On 28 February 1803, he departed for India, arriving at Île de France in August. From 1803 to 1805, he headed the infantry of the expeditionary corps in India.

=== First Empire ===
On 24 August 1805, he was promoted to colonel. He was made governor of Île Bonaparte on 9 October 1809, a position he held until the Invasion of Île Bonaparte on 8 July 1810. Bruneteau fought the 7000 men of the invasion force with 300 line infantrymen and 300 mobile National guards, the militia being dispersed over the island. He surrendered after Saint-Denis was half under the control of the British.

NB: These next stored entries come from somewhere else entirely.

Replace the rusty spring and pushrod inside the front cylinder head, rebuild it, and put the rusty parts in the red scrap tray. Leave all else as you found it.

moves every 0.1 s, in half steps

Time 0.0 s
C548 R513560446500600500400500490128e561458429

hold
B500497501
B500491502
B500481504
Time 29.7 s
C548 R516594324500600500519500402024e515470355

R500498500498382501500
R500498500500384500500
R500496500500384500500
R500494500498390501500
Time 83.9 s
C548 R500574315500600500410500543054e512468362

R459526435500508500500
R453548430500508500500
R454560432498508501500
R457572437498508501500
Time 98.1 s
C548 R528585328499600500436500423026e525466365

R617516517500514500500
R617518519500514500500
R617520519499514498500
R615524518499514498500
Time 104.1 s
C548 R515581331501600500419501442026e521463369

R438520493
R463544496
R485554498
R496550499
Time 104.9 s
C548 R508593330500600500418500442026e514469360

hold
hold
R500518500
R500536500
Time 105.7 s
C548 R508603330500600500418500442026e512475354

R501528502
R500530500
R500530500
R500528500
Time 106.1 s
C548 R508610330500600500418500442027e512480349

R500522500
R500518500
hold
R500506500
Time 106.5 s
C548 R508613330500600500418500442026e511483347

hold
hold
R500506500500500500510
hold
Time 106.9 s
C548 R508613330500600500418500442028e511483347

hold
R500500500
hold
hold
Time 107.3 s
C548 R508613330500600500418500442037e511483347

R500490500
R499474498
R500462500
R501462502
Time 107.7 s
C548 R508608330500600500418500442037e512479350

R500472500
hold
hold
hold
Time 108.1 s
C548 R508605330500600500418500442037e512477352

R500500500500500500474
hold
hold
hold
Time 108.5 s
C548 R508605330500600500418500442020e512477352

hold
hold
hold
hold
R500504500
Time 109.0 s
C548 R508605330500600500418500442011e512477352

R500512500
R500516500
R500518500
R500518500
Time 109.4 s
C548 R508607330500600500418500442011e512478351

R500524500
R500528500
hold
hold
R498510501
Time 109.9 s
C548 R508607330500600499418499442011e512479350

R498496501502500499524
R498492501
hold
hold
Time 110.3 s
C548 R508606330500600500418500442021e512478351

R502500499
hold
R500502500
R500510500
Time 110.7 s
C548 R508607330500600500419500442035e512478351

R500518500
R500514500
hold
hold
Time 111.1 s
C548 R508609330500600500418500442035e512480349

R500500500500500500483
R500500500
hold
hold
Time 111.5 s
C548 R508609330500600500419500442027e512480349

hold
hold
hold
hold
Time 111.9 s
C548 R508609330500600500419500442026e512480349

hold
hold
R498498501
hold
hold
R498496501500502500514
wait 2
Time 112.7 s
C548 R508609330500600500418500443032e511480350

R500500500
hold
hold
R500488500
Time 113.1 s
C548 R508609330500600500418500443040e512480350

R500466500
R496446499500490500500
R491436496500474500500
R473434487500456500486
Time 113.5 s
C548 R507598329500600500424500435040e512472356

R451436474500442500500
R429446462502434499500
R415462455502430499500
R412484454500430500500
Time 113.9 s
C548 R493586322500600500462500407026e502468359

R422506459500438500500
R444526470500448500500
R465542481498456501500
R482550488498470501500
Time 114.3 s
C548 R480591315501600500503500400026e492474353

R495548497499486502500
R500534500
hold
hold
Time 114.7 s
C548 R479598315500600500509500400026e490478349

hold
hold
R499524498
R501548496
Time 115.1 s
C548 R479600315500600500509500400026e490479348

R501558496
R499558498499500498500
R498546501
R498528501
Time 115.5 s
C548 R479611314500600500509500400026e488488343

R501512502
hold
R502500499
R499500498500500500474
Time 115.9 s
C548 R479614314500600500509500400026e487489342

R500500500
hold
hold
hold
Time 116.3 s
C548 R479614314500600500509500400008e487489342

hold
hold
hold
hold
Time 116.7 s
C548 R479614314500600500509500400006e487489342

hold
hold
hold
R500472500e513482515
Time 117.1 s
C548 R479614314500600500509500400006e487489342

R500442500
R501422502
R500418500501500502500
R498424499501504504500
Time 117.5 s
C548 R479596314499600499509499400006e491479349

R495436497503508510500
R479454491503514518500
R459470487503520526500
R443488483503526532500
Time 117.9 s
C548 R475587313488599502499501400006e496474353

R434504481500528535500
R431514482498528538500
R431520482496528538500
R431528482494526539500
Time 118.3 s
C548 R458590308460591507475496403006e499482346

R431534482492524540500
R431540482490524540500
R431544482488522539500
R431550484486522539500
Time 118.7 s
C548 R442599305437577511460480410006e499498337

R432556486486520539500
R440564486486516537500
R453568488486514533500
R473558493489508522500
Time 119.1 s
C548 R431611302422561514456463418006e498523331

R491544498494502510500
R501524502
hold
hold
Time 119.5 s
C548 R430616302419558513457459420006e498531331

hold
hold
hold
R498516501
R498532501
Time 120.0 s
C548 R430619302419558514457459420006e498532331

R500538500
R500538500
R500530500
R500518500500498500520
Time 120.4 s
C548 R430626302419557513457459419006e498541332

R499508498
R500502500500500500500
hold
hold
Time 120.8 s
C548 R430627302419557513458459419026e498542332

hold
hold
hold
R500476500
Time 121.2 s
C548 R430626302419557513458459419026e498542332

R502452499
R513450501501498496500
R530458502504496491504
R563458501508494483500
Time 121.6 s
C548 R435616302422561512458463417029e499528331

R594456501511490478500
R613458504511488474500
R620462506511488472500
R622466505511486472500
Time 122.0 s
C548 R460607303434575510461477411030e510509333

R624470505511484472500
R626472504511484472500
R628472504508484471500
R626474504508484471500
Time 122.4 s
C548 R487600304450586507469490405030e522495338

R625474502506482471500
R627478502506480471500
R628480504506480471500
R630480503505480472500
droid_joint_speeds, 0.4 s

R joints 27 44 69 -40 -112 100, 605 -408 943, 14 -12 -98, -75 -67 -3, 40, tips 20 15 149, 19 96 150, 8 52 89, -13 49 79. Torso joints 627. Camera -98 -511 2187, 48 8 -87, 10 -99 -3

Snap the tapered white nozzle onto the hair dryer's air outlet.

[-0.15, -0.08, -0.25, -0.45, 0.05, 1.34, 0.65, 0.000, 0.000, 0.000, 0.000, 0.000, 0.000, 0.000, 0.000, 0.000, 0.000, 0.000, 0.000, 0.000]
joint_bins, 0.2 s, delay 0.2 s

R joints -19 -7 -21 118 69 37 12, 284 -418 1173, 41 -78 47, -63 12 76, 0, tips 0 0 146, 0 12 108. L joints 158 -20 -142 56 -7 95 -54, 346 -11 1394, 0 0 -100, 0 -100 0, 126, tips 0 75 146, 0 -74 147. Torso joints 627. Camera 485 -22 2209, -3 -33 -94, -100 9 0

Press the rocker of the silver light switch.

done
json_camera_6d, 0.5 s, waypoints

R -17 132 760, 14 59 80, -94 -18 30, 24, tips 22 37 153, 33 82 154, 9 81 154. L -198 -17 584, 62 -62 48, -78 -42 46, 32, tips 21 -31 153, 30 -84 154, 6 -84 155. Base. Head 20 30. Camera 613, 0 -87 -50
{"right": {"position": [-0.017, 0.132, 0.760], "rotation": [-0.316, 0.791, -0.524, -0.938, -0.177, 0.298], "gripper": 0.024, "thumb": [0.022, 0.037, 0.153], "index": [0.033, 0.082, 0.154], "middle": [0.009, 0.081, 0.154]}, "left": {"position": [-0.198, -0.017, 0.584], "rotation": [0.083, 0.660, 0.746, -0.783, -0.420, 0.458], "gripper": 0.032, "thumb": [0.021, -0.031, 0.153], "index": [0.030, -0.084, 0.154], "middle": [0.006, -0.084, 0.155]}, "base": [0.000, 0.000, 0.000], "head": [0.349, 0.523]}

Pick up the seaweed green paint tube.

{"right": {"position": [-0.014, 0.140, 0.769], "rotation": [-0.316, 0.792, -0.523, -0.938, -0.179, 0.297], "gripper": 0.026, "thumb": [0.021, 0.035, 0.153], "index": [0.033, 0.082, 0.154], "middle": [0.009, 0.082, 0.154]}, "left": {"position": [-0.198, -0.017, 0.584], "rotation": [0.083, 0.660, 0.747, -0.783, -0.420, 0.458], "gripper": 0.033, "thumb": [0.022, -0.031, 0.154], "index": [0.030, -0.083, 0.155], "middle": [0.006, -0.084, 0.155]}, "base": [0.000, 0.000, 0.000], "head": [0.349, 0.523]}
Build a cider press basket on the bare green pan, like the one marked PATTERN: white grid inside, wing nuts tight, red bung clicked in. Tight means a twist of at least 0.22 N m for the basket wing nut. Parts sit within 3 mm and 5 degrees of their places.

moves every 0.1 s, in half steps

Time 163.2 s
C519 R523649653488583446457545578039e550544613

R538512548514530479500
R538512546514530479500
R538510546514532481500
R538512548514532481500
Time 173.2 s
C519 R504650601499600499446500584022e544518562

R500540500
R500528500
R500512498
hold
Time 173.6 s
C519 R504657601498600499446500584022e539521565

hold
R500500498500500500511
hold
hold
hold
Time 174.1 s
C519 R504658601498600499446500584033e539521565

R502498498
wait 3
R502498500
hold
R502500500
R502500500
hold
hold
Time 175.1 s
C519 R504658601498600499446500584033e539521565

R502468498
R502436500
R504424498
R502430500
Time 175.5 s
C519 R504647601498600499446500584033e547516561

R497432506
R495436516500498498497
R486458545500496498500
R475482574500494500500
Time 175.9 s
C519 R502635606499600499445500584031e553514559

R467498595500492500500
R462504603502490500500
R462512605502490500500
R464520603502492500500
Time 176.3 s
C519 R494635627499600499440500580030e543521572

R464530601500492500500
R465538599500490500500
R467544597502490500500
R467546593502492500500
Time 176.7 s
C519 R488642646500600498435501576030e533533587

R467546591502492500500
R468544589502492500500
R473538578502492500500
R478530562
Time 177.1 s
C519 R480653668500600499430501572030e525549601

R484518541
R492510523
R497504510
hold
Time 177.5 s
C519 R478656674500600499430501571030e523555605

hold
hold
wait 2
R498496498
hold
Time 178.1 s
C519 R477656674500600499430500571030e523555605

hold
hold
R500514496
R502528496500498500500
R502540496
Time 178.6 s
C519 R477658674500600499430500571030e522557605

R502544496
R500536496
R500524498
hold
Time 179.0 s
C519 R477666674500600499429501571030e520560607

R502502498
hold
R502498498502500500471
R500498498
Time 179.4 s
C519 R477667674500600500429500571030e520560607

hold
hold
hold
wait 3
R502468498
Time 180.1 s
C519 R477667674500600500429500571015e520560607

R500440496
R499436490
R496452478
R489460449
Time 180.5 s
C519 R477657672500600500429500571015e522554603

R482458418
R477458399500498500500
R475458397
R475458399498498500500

Bruneteau returned to France in November 1810. An enquiry deemed the capitulation of Île Bonaparte to be "most honourable", and he received the command of an infantry regiment.

In 1812, he took part in the French invasion of Russia, notably fighting at Smolensk and at the Battle of Berezina, where he was captured by the Russians. He was back in France on 26 June 1814, having been made a Baron of Empire on 8 April 1813.

=== Restauration ===
After the Bourbon Restauration, on 6 September 1814, he was promoted to maréchal de camp, and he received the command of the fortress of Landau, a position which he held from 11 December 1814 to 30 March 1815.

During the Hundred Days, Bruneteau rallied to Napoleon, and was promoted to brigade general in the imperial decree of 10 June 1815. He took command of the fortress of Sélestat on 4 May, with a 4000-strong garrison. He was besieged by 9000 men during two months. Refusing to surrender to foreign troops, he repelled two direct assaults, and managed to conquer the headquarters of the besiegers, before surrendering to Louis XVIII on 1 October.

At the second Restauration, Bruneteau was suspended from the Army. He headed the department of Corrèze, from 26 June to 18 August 1816, and again from 25 December 1816 to 12 November 1817. He then headed the subdivisions of the 19th military division.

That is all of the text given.